Matching patterns for folder names in a path, excluding a chunk of the path from matching?

760 Views Asked by At

Assume an initial (Unix) path [segment] like /var/log. Underneath this path, there might be an entire tree of directories. A user provides a pattern for folder names using Unix shell-style wildcards, e.g. *var*. Folders following the pattern underneath the initial path [segment] shall be matched using a regular expression given a full path as input, i.e. the initial path segment must be excluded from matching.

How would I build a regular expression doing this?


I am working with Python, which offers the fnmatch module as part of its standard library. fnmatch provides a translate method, which translates patterns specified using Unix shell-style wildcards into regular expressions:

>>> fnmatch.translate('*var*')
'(?s:.*var.*)\\Z'

I would like to use this for constructing my regular expressions.

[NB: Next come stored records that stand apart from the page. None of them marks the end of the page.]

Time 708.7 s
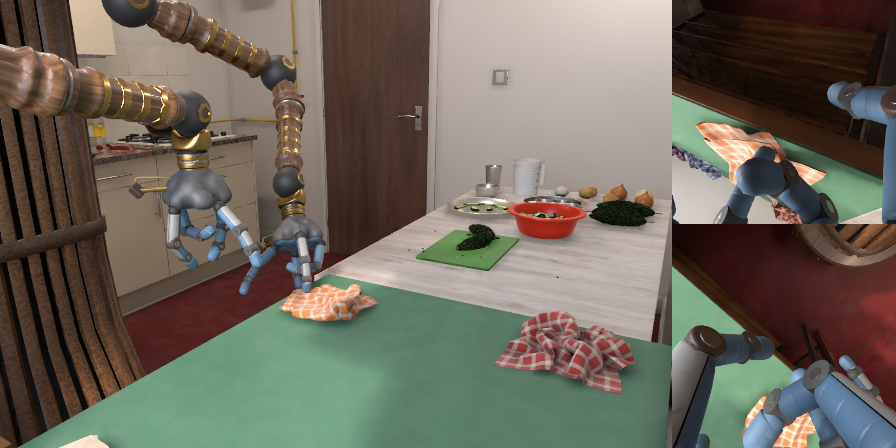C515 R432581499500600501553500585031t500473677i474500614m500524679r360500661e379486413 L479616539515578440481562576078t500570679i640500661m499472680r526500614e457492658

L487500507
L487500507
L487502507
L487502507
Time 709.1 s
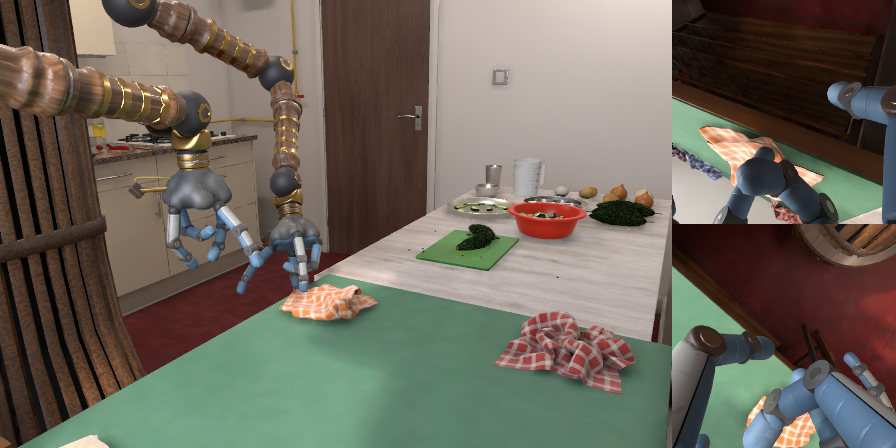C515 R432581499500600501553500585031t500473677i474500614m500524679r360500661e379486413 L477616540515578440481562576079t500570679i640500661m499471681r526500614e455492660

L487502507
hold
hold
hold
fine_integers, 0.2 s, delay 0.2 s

Matching input paths could look this this:

  • /var/log/foo/var/bar
  • /var/log/foo/avarb/bar
  • /var/log/var/

Not matching input paths could look like this:

  • /var/log
  • /var/log/foo/bar

The underlying issue is that I have to provide the regular expression to a third-party module, pyinotify, as input. I can not work around this by just stripping the initial path segment and then matching against the remainder ...

1

There are 1 best solutions below

0
On BEST ANSWER

You should be able to do a negative look behind like so:

(?<!^\/)var

Both positive and negative look behinds are really useful when doing regex. Also here is an interactive example so you can get a feel on how it works with visual feedback: https://regex101.com/r/52sZjw/1 another example https://regex101.com/r/F023eD/1/ Not exactly sure how you can use this with fnmatch. It really looks like you might end up building the strings yourself, that is when the users input will match part of the path you want to exclude.